Thanks @istv01 . Please can you also post the outputs of the commands

cryosparcm cli "get_job('P1', 'J1', 'job_type', 'version', 'instance_information', 'params_spec', 'parents')"
cryosparcm cli "get_job('P1', 'J2', 'job_type', 'version', 'instance_information', 'params_spec', 'parents')"

cryosparcm cli “get_job(‘P1’, ‘J1’, ‘job_type’, ‘version’, ‘instance_information’, ‘params_spec’, ‘parents’)”

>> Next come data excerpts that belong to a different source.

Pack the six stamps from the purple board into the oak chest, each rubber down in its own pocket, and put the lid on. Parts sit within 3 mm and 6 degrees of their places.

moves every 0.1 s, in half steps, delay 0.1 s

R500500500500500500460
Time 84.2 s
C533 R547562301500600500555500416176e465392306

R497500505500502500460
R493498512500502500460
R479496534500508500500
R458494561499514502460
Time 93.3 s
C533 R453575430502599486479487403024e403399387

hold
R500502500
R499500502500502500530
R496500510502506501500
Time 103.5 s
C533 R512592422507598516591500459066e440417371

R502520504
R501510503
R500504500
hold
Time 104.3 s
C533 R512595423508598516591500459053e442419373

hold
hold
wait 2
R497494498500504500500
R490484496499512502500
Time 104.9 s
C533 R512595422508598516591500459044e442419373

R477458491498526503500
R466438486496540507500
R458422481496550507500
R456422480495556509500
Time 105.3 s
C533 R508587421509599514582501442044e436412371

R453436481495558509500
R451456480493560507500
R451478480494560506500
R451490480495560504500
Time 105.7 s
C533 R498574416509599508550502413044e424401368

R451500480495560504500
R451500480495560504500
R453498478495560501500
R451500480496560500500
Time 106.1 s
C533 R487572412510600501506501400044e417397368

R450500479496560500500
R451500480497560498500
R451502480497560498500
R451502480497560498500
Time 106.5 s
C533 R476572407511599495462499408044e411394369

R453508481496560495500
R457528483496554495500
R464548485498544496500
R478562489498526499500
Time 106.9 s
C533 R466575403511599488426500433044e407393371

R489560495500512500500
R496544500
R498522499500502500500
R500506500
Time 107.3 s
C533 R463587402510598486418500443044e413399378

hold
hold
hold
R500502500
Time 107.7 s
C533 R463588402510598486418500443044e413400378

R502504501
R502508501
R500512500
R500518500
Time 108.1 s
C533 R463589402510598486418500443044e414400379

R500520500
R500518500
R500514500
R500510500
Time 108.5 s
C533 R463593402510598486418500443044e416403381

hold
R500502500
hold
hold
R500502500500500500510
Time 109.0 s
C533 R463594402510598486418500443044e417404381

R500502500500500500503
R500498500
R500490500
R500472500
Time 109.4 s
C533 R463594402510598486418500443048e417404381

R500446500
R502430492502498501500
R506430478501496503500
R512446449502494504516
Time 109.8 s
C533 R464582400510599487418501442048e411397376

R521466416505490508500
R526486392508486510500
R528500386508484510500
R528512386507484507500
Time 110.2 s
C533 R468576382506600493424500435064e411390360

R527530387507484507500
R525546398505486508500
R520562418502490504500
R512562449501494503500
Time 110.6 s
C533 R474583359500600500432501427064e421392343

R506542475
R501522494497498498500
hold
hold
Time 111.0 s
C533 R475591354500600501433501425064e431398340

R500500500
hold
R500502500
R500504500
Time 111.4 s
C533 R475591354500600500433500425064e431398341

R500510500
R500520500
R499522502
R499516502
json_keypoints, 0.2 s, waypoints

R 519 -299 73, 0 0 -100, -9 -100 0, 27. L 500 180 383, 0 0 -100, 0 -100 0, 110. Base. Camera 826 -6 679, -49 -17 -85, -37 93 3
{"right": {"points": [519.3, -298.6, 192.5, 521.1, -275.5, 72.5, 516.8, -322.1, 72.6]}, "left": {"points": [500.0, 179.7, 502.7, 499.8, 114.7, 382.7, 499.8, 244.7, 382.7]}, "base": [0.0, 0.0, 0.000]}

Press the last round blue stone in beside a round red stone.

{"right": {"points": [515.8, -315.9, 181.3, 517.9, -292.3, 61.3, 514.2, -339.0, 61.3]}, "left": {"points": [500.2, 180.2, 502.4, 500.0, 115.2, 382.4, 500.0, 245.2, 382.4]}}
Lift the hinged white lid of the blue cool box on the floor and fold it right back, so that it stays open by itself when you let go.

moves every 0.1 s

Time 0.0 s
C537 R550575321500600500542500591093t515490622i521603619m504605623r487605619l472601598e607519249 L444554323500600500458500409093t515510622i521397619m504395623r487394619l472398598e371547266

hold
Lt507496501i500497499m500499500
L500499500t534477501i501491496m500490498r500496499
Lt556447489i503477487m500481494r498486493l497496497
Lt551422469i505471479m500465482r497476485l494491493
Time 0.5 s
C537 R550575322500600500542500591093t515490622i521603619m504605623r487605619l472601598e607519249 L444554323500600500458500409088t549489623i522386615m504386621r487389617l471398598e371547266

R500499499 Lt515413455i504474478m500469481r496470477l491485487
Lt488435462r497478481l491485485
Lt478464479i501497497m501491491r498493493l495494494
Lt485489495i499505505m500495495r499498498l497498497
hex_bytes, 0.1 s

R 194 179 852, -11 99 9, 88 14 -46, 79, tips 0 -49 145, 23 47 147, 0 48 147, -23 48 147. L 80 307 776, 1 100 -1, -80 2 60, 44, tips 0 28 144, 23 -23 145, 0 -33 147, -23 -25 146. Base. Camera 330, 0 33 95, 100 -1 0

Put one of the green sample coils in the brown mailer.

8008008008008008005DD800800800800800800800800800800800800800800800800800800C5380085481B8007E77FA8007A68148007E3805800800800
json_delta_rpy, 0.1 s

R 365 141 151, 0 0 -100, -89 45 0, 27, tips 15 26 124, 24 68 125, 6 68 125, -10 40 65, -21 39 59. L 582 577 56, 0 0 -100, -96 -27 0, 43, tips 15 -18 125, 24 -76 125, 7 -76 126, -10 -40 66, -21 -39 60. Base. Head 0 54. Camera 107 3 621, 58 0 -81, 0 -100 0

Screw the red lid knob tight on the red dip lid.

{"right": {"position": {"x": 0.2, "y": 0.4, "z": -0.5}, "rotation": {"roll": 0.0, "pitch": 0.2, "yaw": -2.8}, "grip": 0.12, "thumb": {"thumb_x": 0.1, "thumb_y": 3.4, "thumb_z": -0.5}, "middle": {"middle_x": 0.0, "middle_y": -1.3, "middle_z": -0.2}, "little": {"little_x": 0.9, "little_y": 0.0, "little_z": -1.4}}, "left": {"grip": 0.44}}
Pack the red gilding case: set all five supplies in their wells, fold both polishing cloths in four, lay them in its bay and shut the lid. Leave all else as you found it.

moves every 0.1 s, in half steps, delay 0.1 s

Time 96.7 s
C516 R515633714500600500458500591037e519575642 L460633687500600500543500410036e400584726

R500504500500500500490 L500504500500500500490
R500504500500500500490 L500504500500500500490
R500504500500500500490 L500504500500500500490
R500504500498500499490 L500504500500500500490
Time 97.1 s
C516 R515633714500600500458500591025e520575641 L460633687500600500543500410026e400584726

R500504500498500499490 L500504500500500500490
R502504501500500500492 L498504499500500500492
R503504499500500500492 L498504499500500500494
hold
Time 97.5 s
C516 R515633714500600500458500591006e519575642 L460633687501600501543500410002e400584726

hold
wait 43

{‘_id’: ‘69304bddf0519f7d918d103b’, ‘instance_information’: {‘available_memory’: ‘491.95GB’, ‘cpu_model’: ‘AMD Ryzen Threadripper PRO 7985WX 64-Cores’, ‘ofd_hard_limit’: 524288, ‘ofd_soft_limit’: 1024, ‘physical_cores’: 64, ‘platform_architecture’: ‘x86_64’, ‘platform_node’: ‘x.x.x.x’, ‘platform_release’: ‘5.14.0-611.9.1.el9_7.x86_64’, ‘platform_version’: ‘#1 SMP PREEMPT_DYNAMIC Tue Nov 25 17:53:21 UTC 2025’, ‘total_memory’: ‘502.30GB’, ‘used_memory’: ‘7.05GB’}, ‘job_type’: ‘extensive_workflow_bench’, ‘params_spec’: {‘testing’: {‘value’: ‘Benchmark’}}, ‘parents’: , ‘project_uid’: ‘P1’, ‘uid’: ‘J1’, ‘version’: ‘v4.7.1-cuda12’}

cryosparcm cli “get_job(‘P1’, ‘J2’, ‘job_type’, ‘version’, ‘instance_information’, ‘params_spec’, ‘parents’)”

{‘_id’: ‘69304ce1f0519f7d918d1df4’, ‘instance_information’: {‘available_memory’: ‘491.49GB’, ‘cpu_model’: ‘AMD Ryzen Threadripper PRO 7985WX 64-Cores’, ‘ofd_hard_limit’: 524288, ‘ofd_soft_limit’: 1024, ‘physical_cores’: 64, ‘platform_architecture’: ‘x86_64’, ‘platform_node’: ‘x.x.x.x’, ‘platform_release’: ‘5.14.0-611.9.1.el9_7.x86_64’, ‘platform_version’: ‘#1 SMP PREEMPT_DYNAMIC Tue Nov 25 17:53:21 UTC 2025’, ‘total_memory’: ‘502.30GB’, ‘used_memory’: ‘7.51GB’}, ‘job_type’: ‘import_movies’, ‘params_spec’: {‘accel_kv’: {‘value’: 300}, ‘blob_paths’: {‘value’: ‘/x/CS-benchmark/empiar_10025_subset/*.tif’}, ‘cs_mm’: {‘value’: 2.7}, ‘gainref_path’: {‘value’: ‘/x/CS-benchmark/empiar_10025_subset/norm-amibox05-0.mrc’}, ‘psize_A’: {‘value’: 0.6575}, ‘total_dose_e_per_A2’: {‘value’: 53}}, ‘parents’: , ‘project_uid’: ‘P1’, ‘uid’: ‘J2’, ‘version’: ‘v4.7.1-cuda12’}

Thanks for posting the additional job information. It seems that a value was not specified for the Number of GPUs to use parameter of the Extensive Validation job. Under those circumstances, it is expected that jobs would

Yes, in this case it was not specified and defaulted to 1 GPU. In the case of another EMPIAR dataset (not part of the Extensive validation) I did specify 2 and still defaulted to 1. This was a reproducible problem on v4.7.1 but seems to work OK on v5 (if you specify 2 GPUs, runs on 2 GPUs).